BACKGROUND: Inhaled corticosteroids are the recommended first-line treatment for asthma but adherence to therapy is suboptimal. The objectives of this study were to compare the efficacy and safety of once-daily (OD) evening and twice-daily (BD) regimens of the novel inhaled corticosteroid fluticasone furoate (FF) in asthma patients.
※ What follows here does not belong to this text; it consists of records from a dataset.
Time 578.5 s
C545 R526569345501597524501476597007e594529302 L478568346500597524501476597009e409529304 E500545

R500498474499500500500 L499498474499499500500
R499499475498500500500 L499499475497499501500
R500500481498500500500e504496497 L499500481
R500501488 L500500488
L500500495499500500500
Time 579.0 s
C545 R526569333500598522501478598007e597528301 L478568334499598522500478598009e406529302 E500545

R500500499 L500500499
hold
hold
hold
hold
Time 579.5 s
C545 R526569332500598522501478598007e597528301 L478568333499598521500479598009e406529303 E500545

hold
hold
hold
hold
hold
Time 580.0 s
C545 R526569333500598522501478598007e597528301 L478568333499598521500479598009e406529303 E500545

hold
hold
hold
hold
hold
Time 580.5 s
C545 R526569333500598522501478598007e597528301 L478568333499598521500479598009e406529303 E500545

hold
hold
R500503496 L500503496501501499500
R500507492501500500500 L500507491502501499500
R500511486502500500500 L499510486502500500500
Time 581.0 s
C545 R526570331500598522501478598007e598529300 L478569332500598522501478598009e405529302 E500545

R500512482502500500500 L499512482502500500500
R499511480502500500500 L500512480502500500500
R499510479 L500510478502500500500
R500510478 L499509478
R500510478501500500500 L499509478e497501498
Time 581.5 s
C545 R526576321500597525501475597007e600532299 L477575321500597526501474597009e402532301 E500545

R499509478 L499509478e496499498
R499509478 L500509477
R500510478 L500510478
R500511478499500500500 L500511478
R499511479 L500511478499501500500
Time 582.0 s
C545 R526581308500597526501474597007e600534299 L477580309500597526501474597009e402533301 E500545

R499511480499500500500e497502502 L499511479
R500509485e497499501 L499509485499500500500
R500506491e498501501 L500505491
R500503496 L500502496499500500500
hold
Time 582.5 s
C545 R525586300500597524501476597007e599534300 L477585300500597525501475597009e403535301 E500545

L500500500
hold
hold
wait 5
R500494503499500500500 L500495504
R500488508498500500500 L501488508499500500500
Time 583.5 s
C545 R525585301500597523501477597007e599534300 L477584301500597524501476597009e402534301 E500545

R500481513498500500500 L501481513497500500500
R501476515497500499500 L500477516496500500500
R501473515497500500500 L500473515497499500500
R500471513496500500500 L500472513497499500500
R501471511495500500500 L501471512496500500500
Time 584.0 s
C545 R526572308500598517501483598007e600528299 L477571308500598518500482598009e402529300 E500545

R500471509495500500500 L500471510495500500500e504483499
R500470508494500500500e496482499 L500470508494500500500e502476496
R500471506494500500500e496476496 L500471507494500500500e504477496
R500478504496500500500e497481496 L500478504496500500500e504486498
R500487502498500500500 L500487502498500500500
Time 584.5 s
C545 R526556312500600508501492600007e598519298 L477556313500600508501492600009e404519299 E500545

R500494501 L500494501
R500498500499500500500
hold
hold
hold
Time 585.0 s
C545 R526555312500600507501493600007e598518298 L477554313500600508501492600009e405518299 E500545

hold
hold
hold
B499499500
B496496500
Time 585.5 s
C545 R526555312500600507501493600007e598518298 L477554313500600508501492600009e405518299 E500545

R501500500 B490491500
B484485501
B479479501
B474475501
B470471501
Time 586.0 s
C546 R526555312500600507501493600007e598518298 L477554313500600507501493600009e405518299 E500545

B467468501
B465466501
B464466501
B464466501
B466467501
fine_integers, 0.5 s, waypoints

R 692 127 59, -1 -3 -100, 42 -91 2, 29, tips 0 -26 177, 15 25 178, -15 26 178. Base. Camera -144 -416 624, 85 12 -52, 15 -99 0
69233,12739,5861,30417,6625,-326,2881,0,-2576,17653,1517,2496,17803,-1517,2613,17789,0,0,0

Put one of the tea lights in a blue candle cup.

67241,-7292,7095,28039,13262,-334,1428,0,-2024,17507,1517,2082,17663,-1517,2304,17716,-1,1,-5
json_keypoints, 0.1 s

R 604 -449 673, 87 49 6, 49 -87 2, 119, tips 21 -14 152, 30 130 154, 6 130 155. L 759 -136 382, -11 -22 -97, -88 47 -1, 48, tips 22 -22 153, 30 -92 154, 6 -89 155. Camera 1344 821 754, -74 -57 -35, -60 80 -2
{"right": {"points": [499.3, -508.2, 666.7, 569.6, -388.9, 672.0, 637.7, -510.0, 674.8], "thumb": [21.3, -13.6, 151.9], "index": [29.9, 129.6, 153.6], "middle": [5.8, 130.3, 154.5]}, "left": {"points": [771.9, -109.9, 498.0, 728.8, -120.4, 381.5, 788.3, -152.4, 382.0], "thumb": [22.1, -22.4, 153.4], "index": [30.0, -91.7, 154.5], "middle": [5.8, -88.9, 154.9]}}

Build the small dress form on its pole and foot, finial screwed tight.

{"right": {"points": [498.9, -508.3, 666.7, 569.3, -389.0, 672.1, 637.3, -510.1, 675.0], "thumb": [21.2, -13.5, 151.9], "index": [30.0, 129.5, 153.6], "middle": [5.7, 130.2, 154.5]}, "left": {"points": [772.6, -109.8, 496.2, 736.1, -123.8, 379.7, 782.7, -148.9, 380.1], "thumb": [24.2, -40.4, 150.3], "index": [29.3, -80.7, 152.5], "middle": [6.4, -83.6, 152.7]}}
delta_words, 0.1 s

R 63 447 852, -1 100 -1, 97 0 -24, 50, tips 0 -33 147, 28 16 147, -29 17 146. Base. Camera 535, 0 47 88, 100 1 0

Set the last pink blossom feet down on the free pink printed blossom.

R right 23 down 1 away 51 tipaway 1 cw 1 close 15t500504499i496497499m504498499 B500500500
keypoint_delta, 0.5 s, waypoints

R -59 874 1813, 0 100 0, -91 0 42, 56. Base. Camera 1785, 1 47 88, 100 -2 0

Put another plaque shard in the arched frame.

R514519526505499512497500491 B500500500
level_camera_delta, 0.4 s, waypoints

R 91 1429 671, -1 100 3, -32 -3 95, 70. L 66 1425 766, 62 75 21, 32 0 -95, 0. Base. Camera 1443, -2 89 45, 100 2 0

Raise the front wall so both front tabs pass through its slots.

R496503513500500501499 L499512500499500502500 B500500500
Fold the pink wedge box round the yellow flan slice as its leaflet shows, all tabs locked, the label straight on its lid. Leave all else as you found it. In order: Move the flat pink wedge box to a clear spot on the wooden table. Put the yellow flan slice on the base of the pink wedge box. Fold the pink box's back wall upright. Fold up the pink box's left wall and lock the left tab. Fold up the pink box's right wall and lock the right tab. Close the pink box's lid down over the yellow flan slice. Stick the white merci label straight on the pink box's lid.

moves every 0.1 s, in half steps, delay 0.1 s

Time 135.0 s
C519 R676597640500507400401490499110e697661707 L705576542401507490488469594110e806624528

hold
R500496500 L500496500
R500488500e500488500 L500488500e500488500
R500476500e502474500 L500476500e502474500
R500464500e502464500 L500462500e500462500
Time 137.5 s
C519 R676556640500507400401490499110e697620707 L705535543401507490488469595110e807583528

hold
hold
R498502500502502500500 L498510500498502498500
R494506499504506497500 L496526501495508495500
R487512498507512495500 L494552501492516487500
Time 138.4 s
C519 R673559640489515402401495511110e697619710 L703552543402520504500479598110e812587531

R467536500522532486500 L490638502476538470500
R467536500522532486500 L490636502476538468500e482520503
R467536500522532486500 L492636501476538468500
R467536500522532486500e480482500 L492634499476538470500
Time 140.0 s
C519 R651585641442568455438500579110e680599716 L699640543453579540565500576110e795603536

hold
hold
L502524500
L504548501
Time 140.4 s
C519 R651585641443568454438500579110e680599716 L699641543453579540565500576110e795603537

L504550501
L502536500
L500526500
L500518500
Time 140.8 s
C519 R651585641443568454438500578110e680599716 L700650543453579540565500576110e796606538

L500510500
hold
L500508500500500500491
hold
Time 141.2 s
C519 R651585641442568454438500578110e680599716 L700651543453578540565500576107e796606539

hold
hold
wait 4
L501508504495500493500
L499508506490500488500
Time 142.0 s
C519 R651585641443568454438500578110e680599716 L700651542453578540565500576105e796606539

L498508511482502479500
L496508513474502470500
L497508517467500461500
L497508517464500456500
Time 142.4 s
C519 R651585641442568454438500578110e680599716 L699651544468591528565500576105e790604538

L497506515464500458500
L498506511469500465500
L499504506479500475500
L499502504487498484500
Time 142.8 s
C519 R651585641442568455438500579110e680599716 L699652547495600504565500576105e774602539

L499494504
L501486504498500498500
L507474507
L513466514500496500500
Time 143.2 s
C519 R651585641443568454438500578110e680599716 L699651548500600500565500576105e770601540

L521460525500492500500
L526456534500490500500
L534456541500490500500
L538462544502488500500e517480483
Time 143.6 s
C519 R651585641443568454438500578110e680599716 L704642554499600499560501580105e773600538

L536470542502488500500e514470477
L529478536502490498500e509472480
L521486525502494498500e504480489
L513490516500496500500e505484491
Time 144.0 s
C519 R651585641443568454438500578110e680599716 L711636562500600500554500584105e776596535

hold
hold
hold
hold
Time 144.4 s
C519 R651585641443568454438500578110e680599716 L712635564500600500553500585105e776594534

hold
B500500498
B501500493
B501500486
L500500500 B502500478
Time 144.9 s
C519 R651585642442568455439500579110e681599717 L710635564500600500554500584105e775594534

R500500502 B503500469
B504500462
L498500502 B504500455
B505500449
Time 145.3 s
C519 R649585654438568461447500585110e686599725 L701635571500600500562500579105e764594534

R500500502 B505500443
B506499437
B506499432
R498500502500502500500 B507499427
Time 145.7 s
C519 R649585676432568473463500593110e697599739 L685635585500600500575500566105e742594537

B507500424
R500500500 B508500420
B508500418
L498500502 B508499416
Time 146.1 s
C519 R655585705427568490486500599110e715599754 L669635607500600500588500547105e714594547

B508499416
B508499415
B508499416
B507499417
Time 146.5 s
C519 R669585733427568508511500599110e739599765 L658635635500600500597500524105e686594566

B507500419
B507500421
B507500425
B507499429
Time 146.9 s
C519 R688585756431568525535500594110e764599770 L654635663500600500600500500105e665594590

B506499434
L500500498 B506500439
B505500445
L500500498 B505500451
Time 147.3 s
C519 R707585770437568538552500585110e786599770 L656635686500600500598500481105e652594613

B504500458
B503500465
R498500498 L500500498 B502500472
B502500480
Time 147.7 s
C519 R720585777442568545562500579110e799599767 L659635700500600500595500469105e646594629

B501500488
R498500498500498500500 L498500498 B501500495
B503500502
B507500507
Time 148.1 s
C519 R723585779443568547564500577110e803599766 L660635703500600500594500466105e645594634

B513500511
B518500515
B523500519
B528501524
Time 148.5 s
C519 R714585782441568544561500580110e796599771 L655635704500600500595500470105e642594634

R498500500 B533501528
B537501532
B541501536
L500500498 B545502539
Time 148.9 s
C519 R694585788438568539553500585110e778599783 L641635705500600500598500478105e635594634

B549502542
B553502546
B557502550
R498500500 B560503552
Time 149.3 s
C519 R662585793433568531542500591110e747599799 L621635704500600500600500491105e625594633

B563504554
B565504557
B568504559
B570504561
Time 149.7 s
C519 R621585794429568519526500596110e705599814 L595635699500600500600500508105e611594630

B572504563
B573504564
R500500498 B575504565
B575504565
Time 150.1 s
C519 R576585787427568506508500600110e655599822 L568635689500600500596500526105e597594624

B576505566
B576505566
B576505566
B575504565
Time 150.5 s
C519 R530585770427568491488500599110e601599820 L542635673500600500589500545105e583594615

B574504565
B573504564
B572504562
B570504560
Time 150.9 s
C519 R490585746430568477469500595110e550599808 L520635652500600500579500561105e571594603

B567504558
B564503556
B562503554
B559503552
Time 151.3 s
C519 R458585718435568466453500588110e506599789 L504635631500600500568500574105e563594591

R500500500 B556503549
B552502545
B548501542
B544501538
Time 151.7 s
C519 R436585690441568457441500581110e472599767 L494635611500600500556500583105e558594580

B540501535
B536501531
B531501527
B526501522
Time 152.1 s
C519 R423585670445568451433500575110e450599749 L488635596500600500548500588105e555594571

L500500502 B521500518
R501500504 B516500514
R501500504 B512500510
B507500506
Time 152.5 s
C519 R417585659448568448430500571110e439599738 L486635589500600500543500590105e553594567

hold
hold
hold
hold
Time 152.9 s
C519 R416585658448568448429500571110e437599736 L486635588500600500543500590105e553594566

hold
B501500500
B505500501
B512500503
METHODS: Patients with moderate asthma (age [greater than or equal to] 12 years; pre-bronchodilator forced expiratory volume in 1 second (FEV1) 40-85% predicted; FEV1 reversibility of [greater than or equal to] 12% and [greater than or equal to] 200 ml) were randomized to FF or fluticasone propionate (FP) regimens in a double-blind, crossover study. Patients were not permitted to have used any ICS for [greater than or equal to] 8 weeks prior to enrolment and subsequently received doses of FF or FP 200 mug OD, FF or FP 100 mug BD and matching placebo by inhalation for 28 days each. Primary endpoint was Day 28 evening pre-dose (trough) FEV1; non-inferiority of FF 200 mug OD and FF 100 mug BD was assessed, as was superiority of all active treatment relative to placebo. Adverse events (AEs) and 24-hour urinary cortisol excretion were assessed. RESULTS: The intent-to-treat population comprised 147 (FF) and 43 (FP) patients. On Day 28, pre-dose FEV1 showed FF 200 mug OD to be non-inferior (pre-defined limit -110 ml) to FF 100 mug BD (mean treatment difference 11 ml; 95% CI: -35 to +56 ml); all FF and FP regimens were significantly superior to placebo (p [less than or equal to] 0.02). AEs were similar to placebo; no serious AEs were reported. Urinary cortisol excretion at Day 28 for FF was lower than placebo (ratios: 200 mug OD, 0.75; 100 mug BD, 0.84; p [less than or equal to] 0.02). CONCLUSIONS: FF 200 mug OD in the evening is an efficacious and well tolerated treatment for asthma patients and is not inferior to the same total BD dose.TRIAL REGISTRATION:Clinicaltrials.gov; NCT00766090.